It’s impressive enough to discover that Tom Gregory goes from being unable to swim a width of the pool without stopping for a rest to swimming the English Channel within four years. What makes his story all the more incredible is that he was only eleven years old when he did so.

It couldn’t happen today, not least because on 26th November 2000 the Channel Swimming Association ruled that no one under the age of 16 could attempt a solo Channel swim. But there are a host of other reasons and regulations why Tom Gregory’s transformation from reluctant Wednesday evening swim club participant to member of an elite group of swimmers would be less likely these days.

Here, kids pile into a rusty minibus to go away on swimming weekends in Dover and weeks up in the Lake District with their unorthodox swimming coach, sleep in communal tents I remember from school camps and eat stodge as we did, all while going through punishing cold water training. It is the story of another time.

That’s not to say that there are no rules, no safety checks, no concerned parents, or a coach who doesn’t know what he’s doing. There are all those things, just not as tightly controlled by regulations as they are today. What sets Tom Gregory’s story apart is the abiding trust and belief in the people behind the training and channel crossing attempt, and one man in particular, Tom Gregory’s maverick coach John Bullet.

Tom Gregory tells his story through diary-like entries of his own channel swim interspersed with flashbacks to how he came to start swimming at the pool in Eltham only four years earlier. It’s an inspiring read right from when we see his reluctance turn into inclination upon discovering that he’s good at swimming.

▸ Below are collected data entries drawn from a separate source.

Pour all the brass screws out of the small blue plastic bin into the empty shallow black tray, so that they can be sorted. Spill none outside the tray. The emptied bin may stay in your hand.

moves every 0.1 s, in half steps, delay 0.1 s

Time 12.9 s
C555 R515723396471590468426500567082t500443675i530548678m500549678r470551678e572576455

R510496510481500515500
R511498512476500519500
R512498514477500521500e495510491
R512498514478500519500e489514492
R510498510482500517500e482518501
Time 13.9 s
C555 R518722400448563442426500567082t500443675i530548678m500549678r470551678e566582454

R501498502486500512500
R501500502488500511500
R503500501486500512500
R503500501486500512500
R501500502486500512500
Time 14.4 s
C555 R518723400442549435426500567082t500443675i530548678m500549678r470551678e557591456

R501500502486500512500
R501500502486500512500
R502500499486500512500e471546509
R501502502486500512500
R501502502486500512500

We follow his progress as he faces each challenge of his swimming ability and endurance, detailing his fear and trepidation along the way to and through that record-breaking swim and its aftermath. 

A Boy in the Water is an uplifting and truly remarkable story of innocence, dedication, and commitment: it’s the story of one dedicated and determined boy and his enterprising coach, and their four-year odyssey towards achieving the ultimate feat in long-distance swimming and breaking a record.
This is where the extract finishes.